The AND gate G1 having an input terminal connected to an output terminal of the pulse counter unit 3 and an output terminal of the pulse generator unit 1 has an output signal of the pulse generator unit 1 and an output signal of the pulse counter unit 3. The output signal of the pulse generator 1 supplied to the electronic circuit 4 is controlled in accordance with the output signal of the pulse counter 3 using the signal as an input signal.

That is, when the output signal of the pulse counter unit 3 is in a high state, it is enabled so that the output signal of the pulse generator 1 is transmitted to the electronic circuit 4 as it is, and the output signal of the pulse counter unit 3 is In the low state, the output signal of the pulse generator 1 supplied to the electronic circuit 4 is blocked by being disabled so that the operation of the electronic circuit 4 is stopped.

As described above, in the embodiment of the present invention, by detecting the number of effective pulses having a pulse width equal to or greater than the reference pulse width from the pulse signal input from the pulse generator to the electronic circuit, it is possible to determine the normal operation of the pulse generator. It is possible to provide a pulse detection circuit having a reference pulse width or more with an effective effect. This effect of the present invention can be used to increase the reliability of an electronic device such as an information processing device or a communication device in which the electronic circuit is incorporated by preventing a malfunction of an electronic circuit to which an effective pulse of more than a reference pulse width is not input in advance. .

Claims (2)

In an electronic device which uses a pulse signal as an output signal as an output signal of a pulse generator, the pulse signal output from the pulse generator as an input signal, the pulse corresponding to the difference between the input signal and the reference pulse width.
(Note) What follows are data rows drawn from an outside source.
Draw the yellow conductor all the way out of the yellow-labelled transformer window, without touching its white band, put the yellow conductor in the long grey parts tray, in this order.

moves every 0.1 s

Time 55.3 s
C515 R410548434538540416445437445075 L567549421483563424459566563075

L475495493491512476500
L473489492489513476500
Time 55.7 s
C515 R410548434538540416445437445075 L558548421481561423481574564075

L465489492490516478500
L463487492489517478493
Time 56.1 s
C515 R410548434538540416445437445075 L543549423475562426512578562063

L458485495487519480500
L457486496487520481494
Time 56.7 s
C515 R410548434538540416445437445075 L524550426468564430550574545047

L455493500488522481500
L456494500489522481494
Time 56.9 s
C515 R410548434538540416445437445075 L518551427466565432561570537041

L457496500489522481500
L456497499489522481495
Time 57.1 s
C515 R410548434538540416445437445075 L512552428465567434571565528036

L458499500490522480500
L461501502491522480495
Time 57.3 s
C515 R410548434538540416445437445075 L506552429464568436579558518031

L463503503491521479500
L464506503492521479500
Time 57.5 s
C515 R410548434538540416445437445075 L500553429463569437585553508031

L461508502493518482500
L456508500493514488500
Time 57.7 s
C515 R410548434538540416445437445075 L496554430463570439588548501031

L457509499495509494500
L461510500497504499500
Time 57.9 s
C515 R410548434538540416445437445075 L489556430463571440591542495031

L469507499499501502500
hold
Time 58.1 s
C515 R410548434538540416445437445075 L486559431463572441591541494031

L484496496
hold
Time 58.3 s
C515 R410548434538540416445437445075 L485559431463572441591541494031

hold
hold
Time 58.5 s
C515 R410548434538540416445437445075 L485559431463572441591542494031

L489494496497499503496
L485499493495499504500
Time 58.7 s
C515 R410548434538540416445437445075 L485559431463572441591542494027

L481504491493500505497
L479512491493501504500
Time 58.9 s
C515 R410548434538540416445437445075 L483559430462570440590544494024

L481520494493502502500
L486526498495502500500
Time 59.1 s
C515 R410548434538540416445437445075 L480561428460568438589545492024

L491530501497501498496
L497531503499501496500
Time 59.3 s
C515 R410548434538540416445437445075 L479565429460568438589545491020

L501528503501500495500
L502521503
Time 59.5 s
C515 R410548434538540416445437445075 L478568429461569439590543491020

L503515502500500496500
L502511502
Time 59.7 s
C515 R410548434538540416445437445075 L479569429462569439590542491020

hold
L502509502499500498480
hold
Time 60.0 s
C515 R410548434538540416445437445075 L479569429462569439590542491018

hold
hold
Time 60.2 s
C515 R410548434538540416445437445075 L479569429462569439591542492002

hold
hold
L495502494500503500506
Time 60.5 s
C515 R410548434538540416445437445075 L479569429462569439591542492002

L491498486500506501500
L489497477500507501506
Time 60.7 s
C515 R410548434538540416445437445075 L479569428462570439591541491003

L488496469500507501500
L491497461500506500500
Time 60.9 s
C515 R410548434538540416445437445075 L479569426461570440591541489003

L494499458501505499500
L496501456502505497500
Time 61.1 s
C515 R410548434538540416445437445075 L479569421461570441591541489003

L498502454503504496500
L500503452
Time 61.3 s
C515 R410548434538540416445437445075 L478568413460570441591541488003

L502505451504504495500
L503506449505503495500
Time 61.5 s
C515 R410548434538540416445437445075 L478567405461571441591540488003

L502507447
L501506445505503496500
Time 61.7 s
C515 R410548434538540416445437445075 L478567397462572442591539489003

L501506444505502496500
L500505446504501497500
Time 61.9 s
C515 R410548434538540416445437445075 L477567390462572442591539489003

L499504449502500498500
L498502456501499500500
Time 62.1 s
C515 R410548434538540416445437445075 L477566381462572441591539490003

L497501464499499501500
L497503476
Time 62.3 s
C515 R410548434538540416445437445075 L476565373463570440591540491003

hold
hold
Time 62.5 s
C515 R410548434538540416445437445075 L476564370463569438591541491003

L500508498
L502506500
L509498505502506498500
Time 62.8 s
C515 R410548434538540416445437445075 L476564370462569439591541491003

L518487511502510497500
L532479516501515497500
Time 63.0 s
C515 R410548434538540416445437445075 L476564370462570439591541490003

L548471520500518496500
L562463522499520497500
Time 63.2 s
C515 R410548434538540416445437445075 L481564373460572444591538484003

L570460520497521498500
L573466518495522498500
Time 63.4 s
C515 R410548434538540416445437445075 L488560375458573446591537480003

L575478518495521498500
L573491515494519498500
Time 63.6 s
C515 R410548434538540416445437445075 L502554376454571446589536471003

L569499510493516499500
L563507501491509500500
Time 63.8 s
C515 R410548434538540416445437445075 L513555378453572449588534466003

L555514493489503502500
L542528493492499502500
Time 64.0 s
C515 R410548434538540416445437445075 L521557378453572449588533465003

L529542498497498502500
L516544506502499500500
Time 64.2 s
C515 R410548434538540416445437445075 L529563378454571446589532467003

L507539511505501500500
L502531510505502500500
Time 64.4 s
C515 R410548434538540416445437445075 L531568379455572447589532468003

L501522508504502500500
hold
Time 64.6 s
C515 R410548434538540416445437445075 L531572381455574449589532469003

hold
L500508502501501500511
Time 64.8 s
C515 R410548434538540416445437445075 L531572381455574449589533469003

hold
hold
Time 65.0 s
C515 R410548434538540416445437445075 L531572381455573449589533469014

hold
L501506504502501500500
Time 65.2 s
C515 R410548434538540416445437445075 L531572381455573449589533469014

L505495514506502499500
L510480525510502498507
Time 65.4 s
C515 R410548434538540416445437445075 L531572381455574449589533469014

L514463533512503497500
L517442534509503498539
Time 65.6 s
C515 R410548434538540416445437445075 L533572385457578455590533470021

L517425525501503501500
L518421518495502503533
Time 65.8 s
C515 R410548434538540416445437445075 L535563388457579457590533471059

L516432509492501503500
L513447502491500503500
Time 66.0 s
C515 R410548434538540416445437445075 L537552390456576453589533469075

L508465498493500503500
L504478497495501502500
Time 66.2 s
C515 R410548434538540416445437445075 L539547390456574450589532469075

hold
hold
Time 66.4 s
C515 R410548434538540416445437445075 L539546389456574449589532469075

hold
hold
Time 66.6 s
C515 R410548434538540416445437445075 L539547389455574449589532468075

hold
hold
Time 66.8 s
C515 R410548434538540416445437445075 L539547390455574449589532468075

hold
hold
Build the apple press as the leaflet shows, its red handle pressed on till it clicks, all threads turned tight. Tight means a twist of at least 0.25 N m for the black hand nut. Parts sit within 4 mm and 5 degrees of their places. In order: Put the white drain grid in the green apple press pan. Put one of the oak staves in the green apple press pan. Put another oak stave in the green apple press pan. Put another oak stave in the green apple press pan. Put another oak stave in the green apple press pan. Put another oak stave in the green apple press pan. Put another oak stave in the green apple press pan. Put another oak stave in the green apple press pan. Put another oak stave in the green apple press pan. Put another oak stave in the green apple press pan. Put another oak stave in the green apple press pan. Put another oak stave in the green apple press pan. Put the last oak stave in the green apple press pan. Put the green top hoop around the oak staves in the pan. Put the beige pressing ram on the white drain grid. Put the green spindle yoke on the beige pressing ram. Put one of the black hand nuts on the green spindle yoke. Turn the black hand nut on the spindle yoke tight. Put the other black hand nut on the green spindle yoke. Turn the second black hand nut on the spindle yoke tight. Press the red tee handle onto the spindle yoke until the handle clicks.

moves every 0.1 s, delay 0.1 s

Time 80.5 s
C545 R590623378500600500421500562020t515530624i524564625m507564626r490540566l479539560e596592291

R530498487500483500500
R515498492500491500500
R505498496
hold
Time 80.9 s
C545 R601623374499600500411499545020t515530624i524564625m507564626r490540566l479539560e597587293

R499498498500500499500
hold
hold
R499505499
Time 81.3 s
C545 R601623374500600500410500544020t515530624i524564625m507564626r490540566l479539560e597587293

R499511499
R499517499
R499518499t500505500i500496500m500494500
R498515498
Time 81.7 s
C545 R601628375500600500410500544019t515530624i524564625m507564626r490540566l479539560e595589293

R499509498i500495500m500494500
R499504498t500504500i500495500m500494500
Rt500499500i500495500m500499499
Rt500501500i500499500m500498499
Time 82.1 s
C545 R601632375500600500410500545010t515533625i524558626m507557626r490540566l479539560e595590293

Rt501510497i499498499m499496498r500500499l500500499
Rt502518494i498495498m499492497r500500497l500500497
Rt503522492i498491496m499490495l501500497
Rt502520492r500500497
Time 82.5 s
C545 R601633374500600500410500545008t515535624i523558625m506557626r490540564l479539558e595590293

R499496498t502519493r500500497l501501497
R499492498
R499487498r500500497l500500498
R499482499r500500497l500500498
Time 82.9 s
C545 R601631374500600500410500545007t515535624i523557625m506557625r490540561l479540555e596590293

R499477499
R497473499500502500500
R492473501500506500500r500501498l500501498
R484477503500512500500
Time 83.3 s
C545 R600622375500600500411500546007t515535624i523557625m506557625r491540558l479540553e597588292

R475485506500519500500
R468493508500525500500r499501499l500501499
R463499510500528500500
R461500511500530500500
A valid pulse detection section for detecting an effective pulse signal having a pulse width larger than a reference pulse width among the above input signals by outputting a pulse signal having a width, and the pulse signal output from the effective pulse detection section as input signals. The pulse counter unit counts the number of pulse signals and compares them with a preset number, and outputs the result as an output signal, and a pulse signal output from the pulse generator unit is supplied to the electronic circuit or blocked according to the output signal of the pulse counter unit. And a pulse detection circuit having a reference pulse width or more, characterized in that the end gate is configured to allow an end gate. The method of claim 1, wherein the effective pulse detection unit is coupled to an input terminal (B) to an output terminal of the pulse generator, and when a pulse signal (P) is input from the pulse generator is synchronized with a constant reference pulse width ( Monostable multivibrator 21 for outputting pulse signal Q1 having tw), pulse signal Q1 input from said monostable multivibrator 21, and pulse signal P input from said pulse generator. NAND gate Px outputting the result of the negative logical multiplication and outputting it as an output signal, and the output signal of the NAND gate Px are used as the clock signal CLK, and the output signal P of the pulse generator is input. The pulse generating unit is used as a signal D and a clear signal CLR, and is reset by the pulse signal P input from the pulse generating unit after being operated by the output signal of the NAND gate Px. Entered from And a flip-flop (F / F) which detects a pulse signal having a pulse width equal to or greater than the reference pulse width tw among the pulse signals P and outputs as much as the output signal Q2. Pulse detection circuit with a reference pulse width or more.